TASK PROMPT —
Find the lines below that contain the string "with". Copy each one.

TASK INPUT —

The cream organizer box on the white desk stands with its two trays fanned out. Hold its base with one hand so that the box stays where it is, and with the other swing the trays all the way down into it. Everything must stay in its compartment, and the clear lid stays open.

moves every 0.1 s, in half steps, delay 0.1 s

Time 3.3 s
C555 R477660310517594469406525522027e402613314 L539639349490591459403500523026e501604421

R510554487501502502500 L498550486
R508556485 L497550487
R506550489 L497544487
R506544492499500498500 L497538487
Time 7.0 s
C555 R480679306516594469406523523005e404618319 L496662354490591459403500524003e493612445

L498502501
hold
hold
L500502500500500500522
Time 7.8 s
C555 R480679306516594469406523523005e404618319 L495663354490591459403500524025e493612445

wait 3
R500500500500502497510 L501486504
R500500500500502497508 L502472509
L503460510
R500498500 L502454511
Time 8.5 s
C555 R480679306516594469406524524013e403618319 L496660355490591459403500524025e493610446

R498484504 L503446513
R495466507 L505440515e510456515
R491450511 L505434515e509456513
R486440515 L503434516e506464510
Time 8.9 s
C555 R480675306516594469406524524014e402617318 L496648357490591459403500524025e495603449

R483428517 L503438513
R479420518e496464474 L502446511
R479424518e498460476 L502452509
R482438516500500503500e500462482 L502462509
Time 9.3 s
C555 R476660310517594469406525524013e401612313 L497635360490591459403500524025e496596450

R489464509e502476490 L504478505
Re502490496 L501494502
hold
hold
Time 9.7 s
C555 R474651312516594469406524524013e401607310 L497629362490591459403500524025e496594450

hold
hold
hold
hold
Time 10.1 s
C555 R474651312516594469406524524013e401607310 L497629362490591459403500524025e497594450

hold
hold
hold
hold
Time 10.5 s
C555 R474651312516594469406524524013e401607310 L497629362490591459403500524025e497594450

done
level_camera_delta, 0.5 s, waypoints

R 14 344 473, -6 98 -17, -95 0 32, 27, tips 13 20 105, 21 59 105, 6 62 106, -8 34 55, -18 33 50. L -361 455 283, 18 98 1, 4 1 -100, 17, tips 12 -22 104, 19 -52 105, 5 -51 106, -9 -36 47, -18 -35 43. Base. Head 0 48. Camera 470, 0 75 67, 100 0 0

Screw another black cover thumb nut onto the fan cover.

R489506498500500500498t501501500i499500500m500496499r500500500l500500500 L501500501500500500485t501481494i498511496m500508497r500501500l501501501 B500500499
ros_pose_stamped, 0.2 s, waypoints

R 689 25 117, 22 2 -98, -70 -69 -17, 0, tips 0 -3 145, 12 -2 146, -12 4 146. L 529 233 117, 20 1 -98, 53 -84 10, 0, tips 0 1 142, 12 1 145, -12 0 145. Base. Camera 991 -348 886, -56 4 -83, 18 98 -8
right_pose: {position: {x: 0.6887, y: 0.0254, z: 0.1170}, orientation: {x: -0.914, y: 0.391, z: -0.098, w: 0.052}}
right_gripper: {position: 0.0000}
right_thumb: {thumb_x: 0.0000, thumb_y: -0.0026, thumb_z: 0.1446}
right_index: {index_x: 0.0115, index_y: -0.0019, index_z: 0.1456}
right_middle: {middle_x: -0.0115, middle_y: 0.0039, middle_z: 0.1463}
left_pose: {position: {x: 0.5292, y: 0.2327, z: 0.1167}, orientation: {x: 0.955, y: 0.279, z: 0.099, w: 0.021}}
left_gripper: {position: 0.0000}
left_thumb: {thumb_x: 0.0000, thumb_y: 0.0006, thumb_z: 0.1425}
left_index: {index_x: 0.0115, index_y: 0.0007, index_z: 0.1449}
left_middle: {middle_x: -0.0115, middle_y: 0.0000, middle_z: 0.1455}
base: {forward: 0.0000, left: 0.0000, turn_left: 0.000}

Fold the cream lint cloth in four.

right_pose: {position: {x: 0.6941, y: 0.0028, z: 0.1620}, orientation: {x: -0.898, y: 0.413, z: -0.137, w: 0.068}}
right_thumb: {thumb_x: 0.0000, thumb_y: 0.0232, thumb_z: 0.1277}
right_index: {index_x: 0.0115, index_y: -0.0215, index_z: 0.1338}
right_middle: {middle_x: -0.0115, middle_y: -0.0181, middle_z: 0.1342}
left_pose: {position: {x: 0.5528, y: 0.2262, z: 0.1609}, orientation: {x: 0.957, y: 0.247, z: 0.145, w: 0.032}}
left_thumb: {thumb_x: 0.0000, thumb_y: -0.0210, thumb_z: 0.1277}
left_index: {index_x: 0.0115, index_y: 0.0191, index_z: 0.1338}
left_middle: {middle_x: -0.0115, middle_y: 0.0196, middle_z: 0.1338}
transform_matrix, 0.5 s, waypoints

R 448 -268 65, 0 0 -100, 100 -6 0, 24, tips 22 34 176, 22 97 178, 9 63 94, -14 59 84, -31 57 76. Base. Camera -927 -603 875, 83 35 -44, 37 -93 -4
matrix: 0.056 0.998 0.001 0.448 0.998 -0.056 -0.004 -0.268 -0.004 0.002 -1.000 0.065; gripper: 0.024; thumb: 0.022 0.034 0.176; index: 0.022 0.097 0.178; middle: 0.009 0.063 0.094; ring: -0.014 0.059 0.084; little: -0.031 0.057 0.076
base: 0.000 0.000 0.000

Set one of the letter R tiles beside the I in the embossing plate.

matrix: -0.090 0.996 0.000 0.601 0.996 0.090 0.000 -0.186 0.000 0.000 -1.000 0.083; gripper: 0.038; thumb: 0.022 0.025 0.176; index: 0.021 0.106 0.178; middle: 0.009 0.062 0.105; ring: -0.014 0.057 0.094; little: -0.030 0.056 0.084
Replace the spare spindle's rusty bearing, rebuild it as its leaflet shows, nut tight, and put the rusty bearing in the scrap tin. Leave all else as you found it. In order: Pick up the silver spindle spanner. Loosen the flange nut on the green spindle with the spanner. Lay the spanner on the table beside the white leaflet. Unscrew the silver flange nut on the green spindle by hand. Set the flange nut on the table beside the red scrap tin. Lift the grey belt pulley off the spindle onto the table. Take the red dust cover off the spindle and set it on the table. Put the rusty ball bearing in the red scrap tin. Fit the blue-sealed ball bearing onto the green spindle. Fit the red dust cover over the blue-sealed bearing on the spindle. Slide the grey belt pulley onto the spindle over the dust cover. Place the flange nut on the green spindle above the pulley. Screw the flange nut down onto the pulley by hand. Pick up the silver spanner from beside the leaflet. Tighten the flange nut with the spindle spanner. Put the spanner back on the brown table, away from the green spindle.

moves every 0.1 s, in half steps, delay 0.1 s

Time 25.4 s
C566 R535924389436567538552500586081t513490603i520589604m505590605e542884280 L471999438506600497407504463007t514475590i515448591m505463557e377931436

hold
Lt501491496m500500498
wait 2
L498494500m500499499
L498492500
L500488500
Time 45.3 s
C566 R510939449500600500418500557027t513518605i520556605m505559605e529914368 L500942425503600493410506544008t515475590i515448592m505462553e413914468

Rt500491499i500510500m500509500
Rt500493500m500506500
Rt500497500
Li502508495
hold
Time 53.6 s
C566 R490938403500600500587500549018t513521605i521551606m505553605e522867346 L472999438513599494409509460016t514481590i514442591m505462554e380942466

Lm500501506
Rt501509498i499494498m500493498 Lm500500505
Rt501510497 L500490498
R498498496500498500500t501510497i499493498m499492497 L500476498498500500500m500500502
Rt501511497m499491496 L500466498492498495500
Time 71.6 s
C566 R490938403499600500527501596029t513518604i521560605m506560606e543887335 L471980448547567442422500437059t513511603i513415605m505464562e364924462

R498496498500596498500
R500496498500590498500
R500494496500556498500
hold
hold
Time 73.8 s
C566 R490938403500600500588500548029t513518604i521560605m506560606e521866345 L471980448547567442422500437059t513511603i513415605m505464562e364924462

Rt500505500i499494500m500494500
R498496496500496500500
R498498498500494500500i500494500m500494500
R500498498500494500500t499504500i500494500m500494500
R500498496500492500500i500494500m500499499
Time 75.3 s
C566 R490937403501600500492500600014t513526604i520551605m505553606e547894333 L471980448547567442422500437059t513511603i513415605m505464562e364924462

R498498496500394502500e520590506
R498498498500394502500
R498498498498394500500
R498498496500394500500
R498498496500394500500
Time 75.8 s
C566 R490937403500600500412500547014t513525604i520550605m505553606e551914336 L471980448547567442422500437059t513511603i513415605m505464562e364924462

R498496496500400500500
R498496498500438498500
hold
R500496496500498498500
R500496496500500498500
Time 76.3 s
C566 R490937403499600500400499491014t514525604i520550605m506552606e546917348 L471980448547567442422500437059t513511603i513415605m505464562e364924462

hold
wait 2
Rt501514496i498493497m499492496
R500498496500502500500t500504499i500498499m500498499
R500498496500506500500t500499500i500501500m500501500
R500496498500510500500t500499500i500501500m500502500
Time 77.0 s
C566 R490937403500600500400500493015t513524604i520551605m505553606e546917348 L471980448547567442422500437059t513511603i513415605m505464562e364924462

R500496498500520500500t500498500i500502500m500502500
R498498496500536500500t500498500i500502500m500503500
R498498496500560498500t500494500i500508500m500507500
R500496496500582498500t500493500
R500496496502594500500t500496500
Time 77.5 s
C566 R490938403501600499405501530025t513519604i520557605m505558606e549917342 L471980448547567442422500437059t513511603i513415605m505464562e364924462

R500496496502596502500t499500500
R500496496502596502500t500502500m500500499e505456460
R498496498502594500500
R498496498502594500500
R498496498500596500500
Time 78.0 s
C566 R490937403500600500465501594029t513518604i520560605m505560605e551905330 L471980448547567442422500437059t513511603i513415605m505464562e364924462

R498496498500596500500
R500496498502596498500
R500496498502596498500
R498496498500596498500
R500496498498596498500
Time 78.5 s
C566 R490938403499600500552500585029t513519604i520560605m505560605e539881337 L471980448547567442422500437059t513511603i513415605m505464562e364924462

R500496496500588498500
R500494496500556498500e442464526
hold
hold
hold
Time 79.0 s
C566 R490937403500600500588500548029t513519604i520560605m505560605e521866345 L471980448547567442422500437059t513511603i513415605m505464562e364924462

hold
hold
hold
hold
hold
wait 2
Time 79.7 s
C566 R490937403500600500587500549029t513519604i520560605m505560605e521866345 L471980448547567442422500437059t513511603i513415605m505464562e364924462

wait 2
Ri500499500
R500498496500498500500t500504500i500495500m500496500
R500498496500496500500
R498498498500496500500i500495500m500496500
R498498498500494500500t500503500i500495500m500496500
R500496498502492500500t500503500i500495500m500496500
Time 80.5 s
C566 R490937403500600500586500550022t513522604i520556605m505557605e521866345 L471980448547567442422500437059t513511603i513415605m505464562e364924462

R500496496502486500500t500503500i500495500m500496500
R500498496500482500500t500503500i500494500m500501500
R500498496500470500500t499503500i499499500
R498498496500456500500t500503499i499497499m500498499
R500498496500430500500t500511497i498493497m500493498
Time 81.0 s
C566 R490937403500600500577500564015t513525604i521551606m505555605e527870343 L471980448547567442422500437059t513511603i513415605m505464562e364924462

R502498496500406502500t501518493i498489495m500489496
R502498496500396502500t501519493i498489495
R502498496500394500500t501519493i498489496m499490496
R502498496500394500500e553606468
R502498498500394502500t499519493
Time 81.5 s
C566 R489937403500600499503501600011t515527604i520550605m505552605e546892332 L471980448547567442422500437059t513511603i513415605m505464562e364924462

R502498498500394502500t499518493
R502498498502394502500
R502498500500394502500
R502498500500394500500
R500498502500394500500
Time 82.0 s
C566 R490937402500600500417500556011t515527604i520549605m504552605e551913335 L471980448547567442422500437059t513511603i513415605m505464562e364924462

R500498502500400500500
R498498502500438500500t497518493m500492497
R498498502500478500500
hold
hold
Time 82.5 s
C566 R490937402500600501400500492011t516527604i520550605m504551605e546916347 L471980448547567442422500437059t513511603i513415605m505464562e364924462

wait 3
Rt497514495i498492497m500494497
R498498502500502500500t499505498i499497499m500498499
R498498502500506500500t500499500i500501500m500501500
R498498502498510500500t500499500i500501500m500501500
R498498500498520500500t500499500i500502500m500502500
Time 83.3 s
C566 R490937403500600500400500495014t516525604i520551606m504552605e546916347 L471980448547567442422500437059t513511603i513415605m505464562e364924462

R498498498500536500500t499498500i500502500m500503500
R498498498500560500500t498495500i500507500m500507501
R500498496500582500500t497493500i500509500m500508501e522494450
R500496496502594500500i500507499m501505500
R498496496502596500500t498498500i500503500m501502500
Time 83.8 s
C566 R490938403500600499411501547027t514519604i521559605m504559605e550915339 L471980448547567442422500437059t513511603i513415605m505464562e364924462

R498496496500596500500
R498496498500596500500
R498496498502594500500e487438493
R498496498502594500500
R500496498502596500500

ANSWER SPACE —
The cream organizer box on the white desk stands with its two trays fanned out. Hold its base with one hand so that the box stays where it is, and with the other swing the trays all the way down into it. Everything must stay in its compartment, and the clear lid stays open.
Replace the spare spindle's rusty bearing, rebuild it as its leaflet shows, nut tight, and put the rusty bearing in the scrap tin. Leave all else as you found it. In order: Pick up the silver spindle spanner. Loosen the flange nut on the green spindle with the spanner. Lay the spanner on the table beside the white leaflet. Unscrew the silver flange nut on the green spindle by hand. Set the flange nut on the table beside the red scrap tin. Lift the grey belt pulley off the spindle onto the table. Take the red dust cover off the spindle and set it on the table. Put the rusty ball bearing in the red scrap tin. Fit the blue-sealed ball bearing onto the green spindle. Fit the red dust cover over the blue-sealed bearing on the spindle. Slide the grey belt pulley onto the spindle over the dust cover. Place the flange nut on the green spindle above the pulley. Screw the flange nut down onto the pulley by hand. Pick up the silver spanner from beside the leaflet. Tighten the flange nut with the spindle spanner. Put the spanner back on the brown table, away from the green spindle.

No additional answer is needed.